Produces a uniformly separated values of prevalence. By default, produces an array 21 prevalences, with step 0.05 and with the limits smoothed, i.e.: [0.01, 0.05, 0.10, 0.15, …, 0.90, 0.95, 0.99] :param n_prevalences: the number of prevalence values to sample from the [0,1] interval (default 21) :param repeat: number of times each prevalence is to be repeated (defaults to 1) :param smooth_limits_epsilon: the quantity to add and subtract to the limits 0 and 1 :return: an array of uniformly separated prevalence values

quapy.functional.strprev(prevalences, prec=3)
quapy.functional.uniform_prevalence_sampling(n_classes, size=1)
quapy.functional.uniform_simplex_sampling(n_classes, size=1)

quapy.model_selection module

class quapy.model_selection.GridSearchQ(model: quapy.method.base.BaseQuantifier, param_grid: dict, sample_size: Optional[int], protocol='app', n_prevpoints: Optional[int] = None, n_repetitions: int = 1, eval_budget: Optional[int] = None, error: Union[Callable, str] = <function mae>, refit=True, val_split=0.4, n_jobs=1, random_seed=42, timeout=-1, verbose=False)

Bases: quapy.method.base.BaseQuantifier

Grid Search optimization targeting a quantification-oriented metric.

Optimizes the hyperparameters of a quantification method, based on an evaluation method and on an evaluation protocol for quantification.

Parameters
  • model (BaseQuantifier) – the quantifier to optimize

  • param_grid – a dictionary with keys the parameter names and values the list of values to explore

  • sample_size – the size of the samples to extract from the validation set (ignored if protocl=’gen’)

  • protocol – either ‘app’ for the artificial prevalence protocol, ‘npp’ for the natural prevalence protocol, or ‘gen’ for using a custom sampling generator function

  • n_prevpoints – if specified, indicates the number of equally distant points to extract from the interval [0,1] in order to define the prevalences of the samples; e.g., if n_prevpoints=5, then the prevalences for each class will be explored in [0.00, 0.25, 0.50, 0.75, 1.00]. If not specified, then eval_budget is requested. Ignored if protocol!=’app’.

  • n_repetitions – the number of repetitions for each combination of prevalences. This parameter is ignored for the protocol=’app’ if eval_budget is set and is lower than the number of combinations that would be generated using the value assigned to n_prevpoints (for the current number of classes and n_repetitions). Ignored for protocol=’npp’ and protocol=’gen’ (use eval_budget for setting a maximum number of samples in those cases).

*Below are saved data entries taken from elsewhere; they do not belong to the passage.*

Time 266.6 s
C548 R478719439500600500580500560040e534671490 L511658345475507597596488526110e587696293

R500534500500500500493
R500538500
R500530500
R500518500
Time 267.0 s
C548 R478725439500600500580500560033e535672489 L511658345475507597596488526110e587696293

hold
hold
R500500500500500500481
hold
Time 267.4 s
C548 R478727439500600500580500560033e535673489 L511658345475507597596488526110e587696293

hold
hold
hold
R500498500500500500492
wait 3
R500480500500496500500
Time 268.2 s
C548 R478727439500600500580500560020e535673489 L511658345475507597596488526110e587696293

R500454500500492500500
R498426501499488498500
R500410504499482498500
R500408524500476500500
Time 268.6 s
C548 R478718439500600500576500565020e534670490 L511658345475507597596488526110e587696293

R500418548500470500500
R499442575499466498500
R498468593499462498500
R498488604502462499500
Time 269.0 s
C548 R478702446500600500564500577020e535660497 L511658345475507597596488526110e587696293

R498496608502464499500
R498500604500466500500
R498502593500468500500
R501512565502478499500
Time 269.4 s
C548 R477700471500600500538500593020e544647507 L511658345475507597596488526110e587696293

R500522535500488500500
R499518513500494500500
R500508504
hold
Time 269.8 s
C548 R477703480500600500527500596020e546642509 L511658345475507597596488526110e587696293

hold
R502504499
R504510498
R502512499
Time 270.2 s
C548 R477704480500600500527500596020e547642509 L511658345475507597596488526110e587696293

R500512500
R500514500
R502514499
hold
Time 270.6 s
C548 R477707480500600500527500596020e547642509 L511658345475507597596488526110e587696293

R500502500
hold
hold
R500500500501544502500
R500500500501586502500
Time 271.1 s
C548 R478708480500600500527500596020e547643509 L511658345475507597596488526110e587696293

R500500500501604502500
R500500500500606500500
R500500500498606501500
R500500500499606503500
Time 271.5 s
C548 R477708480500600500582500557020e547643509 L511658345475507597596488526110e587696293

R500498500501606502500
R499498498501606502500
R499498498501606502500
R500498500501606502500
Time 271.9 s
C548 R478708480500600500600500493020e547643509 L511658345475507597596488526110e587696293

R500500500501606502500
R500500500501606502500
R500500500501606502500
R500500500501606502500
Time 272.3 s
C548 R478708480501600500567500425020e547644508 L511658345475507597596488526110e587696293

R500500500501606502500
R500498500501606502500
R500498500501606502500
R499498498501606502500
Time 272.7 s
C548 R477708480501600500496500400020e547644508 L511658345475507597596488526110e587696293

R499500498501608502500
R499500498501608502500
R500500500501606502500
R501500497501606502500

  • eval_budget – if specified, sets a ceil on the number of evaluations to perform for each hyper-parameter combination. For example, if protocol=’app’, there are 3 classes, n_repetitions=1 and eval_budget=20, then n_prevpoints will be set to 5, since this will generate 15 different prevalences, i.e., [0, 0, 1], [0, 0.25, 0.75], [0, 0.5, 0.5] … [1, 0, 0], and since setting it to 6 would generate more than 20. When protocol=’gen’, indicates the maximum number of samples to generate, but less samples will be generated if the generator yields less samples.

  • error – an error function (callable) or a string indicating the name of an error function (valid ones are those in qp.error.QUANTIFICATION_ERROR

  • refit – whether or not to refit the model on the whole labelled collection (training+validation) with the best chosen hyperparameter combination. Ignored if protocol=’gen’

  • val_split – either a LabelledCollection on which to test the performance of the different settings, or a float in [0,1] indicating the proportion of labelled data to extract from the training set, or a callable returning a generator function each time it is invoked (only for protocol=’gen’).

  • n_jobs – number of parallel jobs

  • random_seed – set the seed of the random generator to replicate experiments. Ignored if protocol=’gen’.

  • timeout – establishes a timer (in seconds) for each of the hyperparameters configurations being tested. Whenever a run takes longer than this timer, that configuration will be ignored. If all configurations end up being ignored, a TimeoutError exception is raised. If -1 (default) then no time bound is set.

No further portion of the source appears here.